# Time complexity of dequeue function (queues)

Consider the following operation along with Enqueue and Dequeue operations on queues, where k is a global parameter.

MultiDequeue(Q){
m = k
while ((Q is not empty) and (m > 0))
{ Dequeue(Q)
m = m – 1
}
}


What is the worst case time complexity of a sequence of n queue operations on an initially full  queue having n elements.?

(A) $\Theta(n)$

(B) $\Theta(n+k)$

(C) $\Theta(nk)$

(D) $\Theta(n^2)$

Here suppose we do one dequeue operation, then the loop will run for min(n,k) times. Now remaining 1 operation can be 1 enqueue operation which will take O(1) time so total complexity in this case will be O(min(n,k)).

Suppose we have k=1 and do (n-1) dequeue operations then it will take k*(n-1) time for multideqeue function and remaining one enqueue operation will take O(1) time . So in total we are getting O(kn) time in this case.

I am confused on how to handle 'k' parameter when we are calculating complexity.

NOTE :- n queue operations can be any combination of enqueue/dequeue/multi-dequeue(as defined) operation.

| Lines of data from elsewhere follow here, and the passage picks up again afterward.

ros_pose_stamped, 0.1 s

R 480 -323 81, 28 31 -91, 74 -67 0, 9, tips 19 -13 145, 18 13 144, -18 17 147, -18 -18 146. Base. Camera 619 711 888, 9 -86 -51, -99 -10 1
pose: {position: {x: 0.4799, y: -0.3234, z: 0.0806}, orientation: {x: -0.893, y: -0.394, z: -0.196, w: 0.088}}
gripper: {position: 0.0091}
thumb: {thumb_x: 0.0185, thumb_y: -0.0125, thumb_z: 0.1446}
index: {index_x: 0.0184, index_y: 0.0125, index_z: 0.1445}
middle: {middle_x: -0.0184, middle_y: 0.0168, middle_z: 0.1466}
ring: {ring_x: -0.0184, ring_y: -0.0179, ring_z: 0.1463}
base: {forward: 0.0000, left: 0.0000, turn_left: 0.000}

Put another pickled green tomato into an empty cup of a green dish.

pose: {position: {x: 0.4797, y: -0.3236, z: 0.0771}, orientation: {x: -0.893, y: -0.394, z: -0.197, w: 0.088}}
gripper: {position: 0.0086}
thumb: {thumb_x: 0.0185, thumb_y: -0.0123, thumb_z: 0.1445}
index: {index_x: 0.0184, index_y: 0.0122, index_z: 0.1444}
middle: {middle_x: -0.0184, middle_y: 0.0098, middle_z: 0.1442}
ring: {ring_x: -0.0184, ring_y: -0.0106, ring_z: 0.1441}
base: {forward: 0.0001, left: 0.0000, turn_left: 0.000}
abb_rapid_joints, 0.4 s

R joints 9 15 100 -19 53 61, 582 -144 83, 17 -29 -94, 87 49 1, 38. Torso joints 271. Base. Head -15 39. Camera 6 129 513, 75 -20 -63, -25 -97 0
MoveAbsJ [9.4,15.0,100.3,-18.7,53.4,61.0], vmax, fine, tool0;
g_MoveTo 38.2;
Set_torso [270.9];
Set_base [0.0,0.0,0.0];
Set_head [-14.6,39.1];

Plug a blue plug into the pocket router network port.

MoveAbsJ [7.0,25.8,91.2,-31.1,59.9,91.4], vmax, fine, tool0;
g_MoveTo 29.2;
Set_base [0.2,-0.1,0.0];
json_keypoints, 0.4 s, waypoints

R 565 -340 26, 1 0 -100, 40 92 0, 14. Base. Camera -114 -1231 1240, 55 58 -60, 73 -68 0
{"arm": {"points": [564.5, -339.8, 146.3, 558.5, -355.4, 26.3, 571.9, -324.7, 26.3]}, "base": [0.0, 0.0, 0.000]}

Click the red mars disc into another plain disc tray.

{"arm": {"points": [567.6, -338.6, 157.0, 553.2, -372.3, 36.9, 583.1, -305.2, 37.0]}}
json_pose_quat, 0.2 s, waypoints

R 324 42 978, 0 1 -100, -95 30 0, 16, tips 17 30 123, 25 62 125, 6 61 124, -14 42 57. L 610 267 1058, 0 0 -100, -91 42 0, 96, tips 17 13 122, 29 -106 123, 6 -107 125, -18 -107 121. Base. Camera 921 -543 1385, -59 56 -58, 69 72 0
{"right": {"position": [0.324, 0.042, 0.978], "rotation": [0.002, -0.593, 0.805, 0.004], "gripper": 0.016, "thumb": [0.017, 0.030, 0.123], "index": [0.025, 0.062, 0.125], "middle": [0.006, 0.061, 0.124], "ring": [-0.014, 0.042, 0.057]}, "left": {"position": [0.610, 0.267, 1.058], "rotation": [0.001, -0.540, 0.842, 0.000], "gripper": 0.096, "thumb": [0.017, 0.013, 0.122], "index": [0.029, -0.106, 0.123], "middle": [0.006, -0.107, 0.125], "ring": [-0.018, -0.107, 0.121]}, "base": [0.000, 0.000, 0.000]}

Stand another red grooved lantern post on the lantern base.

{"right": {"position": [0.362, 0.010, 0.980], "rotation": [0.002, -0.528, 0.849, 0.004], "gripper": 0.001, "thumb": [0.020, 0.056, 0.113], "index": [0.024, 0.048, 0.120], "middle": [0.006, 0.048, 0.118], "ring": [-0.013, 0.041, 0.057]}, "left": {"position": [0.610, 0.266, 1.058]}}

Any help would be appreciated.

• @Dukeling You can assume it n. I will include it in the question. Dec 24, 2017 at 12:29

It's $\Theta(n)$. Observe that if you are limited by $n$ operations, the total number of elements that ever enter the queue is less than or equal to $n$. Furthermore, every element is processed at most twice: once when it enters the queue, and once when it leaves the queue, therefore the total time is at most a constant times $n$.
• Also why is $\Theta(n+k)$ not the correct answer? Dec 24, 2017 at 5:37
• The $k$ parameter is irrelevant to the complexity. Also, $\Theta(3n-4) = \Theta(n)$, I suggest you review the Landau notation. Dec 24, 2017 at 8:42
• I know that constants are irrelevant in landau notation. Wouldn't $\Theta(n+k)$ be more precise ? Dec 24, 2017 at 8:45
• No. $k$ is irrelevant. Dec 24, 2017 at 8:46